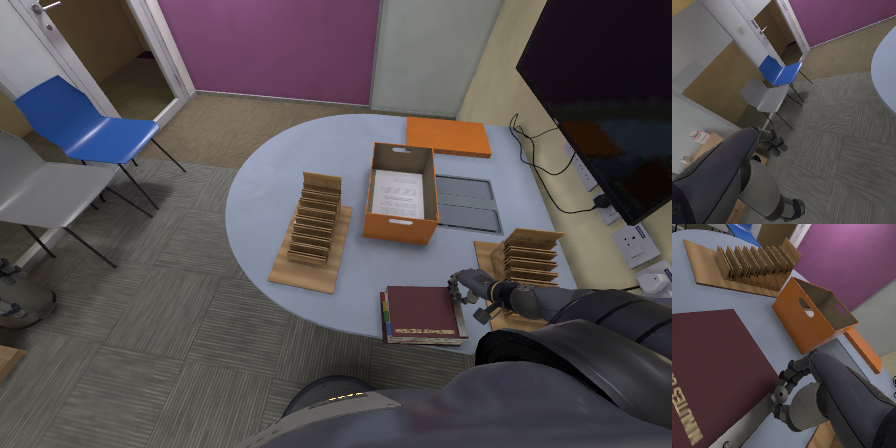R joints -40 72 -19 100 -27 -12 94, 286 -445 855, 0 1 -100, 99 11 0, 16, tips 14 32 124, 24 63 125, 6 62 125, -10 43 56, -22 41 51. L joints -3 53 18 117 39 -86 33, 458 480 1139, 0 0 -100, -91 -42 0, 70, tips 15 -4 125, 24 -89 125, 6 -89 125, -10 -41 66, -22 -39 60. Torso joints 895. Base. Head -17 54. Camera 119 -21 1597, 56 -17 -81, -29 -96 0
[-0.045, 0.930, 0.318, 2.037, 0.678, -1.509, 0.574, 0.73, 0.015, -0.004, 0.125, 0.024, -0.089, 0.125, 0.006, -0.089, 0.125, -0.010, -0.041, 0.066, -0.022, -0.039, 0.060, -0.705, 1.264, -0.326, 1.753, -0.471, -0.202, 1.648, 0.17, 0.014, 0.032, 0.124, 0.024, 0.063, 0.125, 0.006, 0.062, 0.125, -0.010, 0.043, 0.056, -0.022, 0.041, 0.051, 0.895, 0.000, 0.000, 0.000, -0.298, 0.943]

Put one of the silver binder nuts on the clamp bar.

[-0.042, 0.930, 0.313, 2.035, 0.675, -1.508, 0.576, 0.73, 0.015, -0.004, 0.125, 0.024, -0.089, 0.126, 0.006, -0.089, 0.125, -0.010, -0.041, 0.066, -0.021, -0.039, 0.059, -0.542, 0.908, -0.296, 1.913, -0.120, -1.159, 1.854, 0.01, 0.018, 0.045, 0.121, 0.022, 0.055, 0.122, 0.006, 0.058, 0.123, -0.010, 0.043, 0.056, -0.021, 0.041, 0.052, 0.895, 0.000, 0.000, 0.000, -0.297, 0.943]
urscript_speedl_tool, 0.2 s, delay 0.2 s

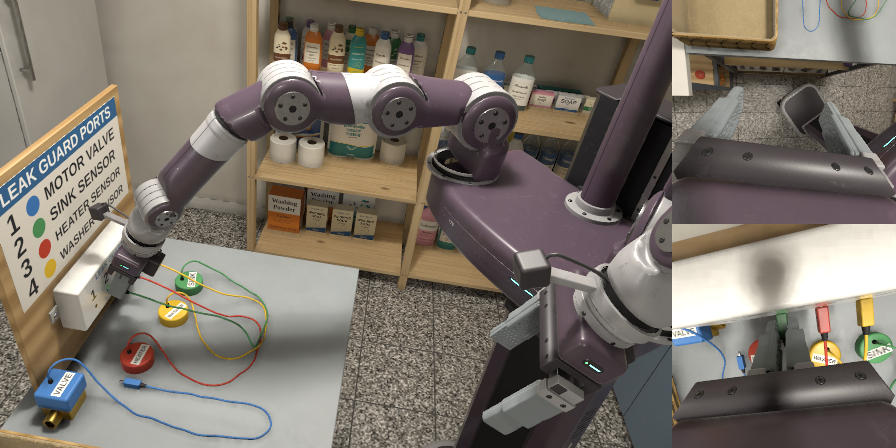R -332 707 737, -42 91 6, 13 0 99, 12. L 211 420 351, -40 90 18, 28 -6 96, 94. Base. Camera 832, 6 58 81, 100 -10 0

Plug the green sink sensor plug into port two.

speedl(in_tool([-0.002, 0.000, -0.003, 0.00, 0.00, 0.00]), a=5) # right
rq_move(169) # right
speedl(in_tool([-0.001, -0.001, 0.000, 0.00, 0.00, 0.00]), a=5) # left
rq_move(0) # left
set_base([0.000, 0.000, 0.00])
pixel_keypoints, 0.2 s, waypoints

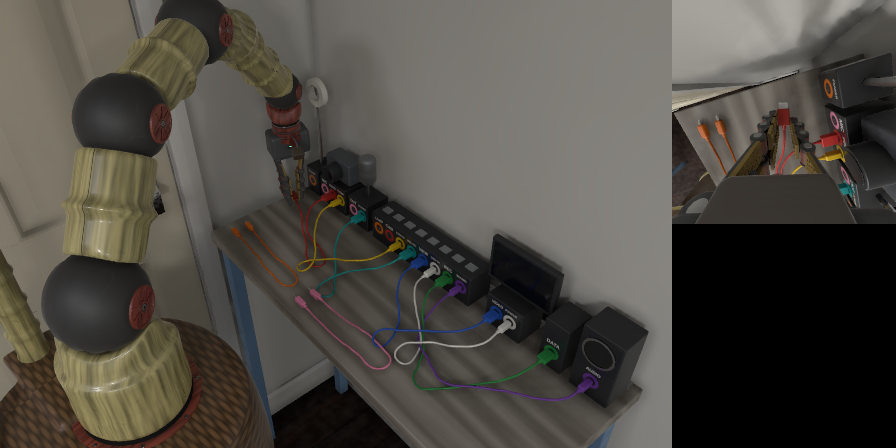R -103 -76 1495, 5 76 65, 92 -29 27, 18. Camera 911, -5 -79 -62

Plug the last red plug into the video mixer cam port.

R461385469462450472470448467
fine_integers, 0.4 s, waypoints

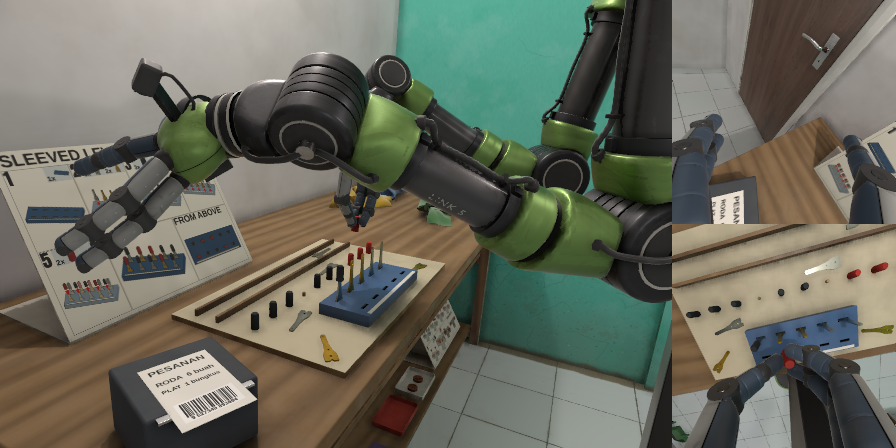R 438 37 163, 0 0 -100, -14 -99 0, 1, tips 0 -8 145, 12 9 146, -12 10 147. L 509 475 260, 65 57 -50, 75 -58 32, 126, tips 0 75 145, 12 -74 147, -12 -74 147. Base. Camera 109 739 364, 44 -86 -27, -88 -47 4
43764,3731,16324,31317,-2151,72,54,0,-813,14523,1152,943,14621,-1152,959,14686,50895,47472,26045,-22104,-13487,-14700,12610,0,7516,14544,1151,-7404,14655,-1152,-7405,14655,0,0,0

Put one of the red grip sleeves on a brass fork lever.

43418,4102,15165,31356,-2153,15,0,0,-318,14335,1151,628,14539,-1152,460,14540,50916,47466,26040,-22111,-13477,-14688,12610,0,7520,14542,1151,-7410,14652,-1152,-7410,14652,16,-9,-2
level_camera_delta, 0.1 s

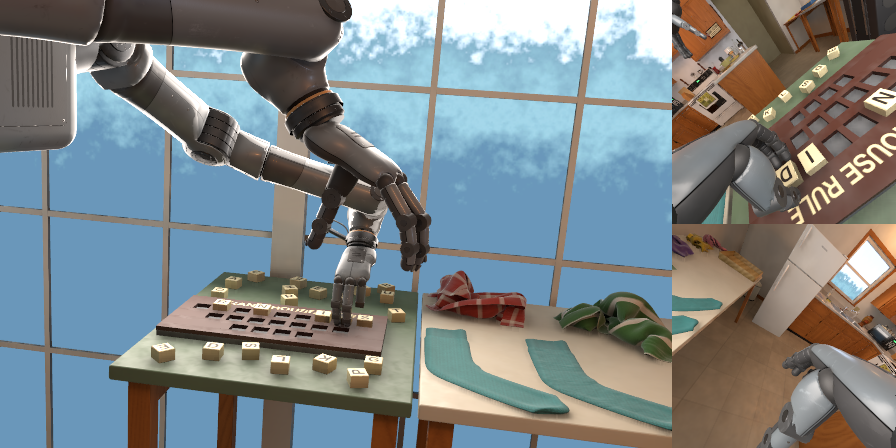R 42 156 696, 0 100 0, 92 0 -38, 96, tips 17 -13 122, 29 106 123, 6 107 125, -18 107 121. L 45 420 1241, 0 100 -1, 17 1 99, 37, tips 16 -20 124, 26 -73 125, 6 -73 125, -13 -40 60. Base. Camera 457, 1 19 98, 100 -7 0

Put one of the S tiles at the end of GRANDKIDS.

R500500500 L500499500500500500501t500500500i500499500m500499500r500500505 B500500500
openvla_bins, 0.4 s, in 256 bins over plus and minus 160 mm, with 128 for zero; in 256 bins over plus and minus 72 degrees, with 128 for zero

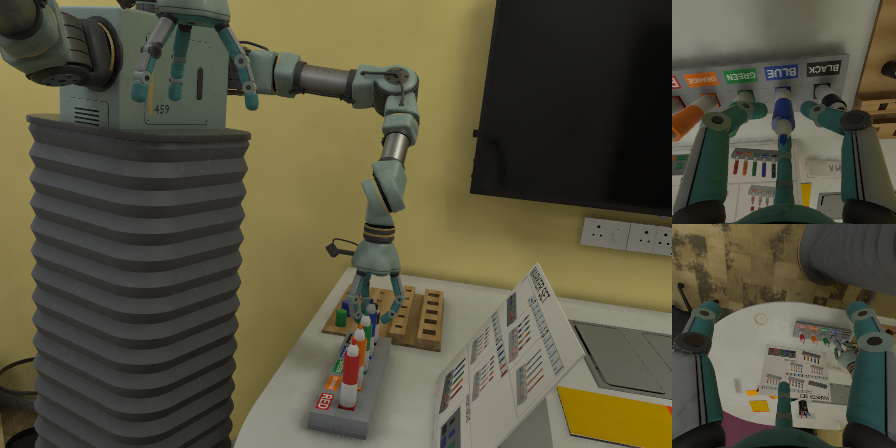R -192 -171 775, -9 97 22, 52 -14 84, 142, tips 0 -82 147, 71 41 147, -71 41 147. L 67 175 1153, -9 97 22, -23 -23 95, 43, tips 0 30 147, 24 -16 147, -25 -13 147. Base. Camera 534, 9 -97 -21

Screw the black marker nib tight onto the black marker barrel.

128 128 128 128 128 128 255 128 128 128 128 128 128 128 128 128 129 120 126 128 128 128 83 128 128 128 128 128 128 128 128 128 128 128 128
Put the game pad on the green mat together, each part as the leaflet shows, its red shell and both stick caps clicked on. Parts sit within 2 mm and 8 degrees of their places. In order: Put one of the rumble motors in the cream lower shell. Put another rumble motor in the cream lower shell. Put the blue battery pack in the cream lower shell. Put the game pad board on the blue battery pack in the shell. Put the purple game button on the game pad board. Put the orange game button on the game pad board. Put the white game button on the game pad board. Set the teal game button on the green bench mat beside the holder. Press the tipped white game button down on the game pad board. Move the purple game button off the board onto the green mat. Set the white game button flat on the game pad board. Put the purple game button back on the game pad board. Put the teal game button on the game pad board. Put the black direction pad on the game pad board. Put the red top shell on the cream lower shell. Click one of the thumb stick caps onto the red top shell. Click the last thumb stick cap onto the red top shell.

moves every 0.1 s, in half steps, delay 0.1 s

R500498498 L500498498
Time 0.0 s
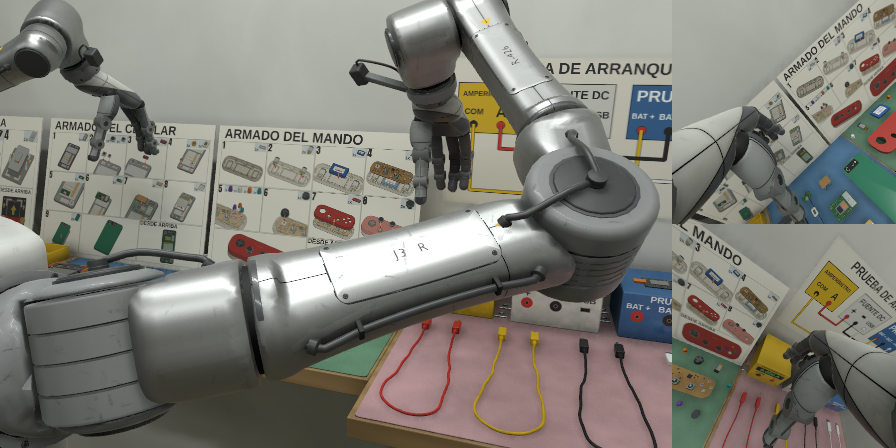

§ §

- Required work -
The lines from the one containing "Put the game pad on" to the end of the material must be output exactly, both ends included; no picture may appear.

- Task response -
Put the game pad on the green mat together, each part as the leaflet shows, its red shell and both stick caps clicked on. Parts sit within 2 mm and 8 degrees of their places. In order: Put one of the rumble motors in the cream lower shell. Put another rumble motor in the cream lower shell. Put the blue battery pack in the cream lower shell. Put the game pad board on the blue battery pack in the shell. Put the purple game button on the game pad board. Put the orange game button on the game pad board. Put the white game button on the game pad board. Set the teal game button on the green bench mat beside the holder. Press the tipped white game button down on the game pad board. Move the purple game button off the board onto the green mat. Set the white game button flat on the game pad board. Put the purple game button back on the game pad board. Put the teal game button on the game pad board. Put the black direction pad on the game pad board. Put the red top shell on the cream lower shell. Click one of the thumb stick caps onto the red top shell. Click the last thumb stick cap onto the red top shell.

moves every 0.1 s, in half steps, delay 0.1 s

R500498498 L500498498
Time 0.0 s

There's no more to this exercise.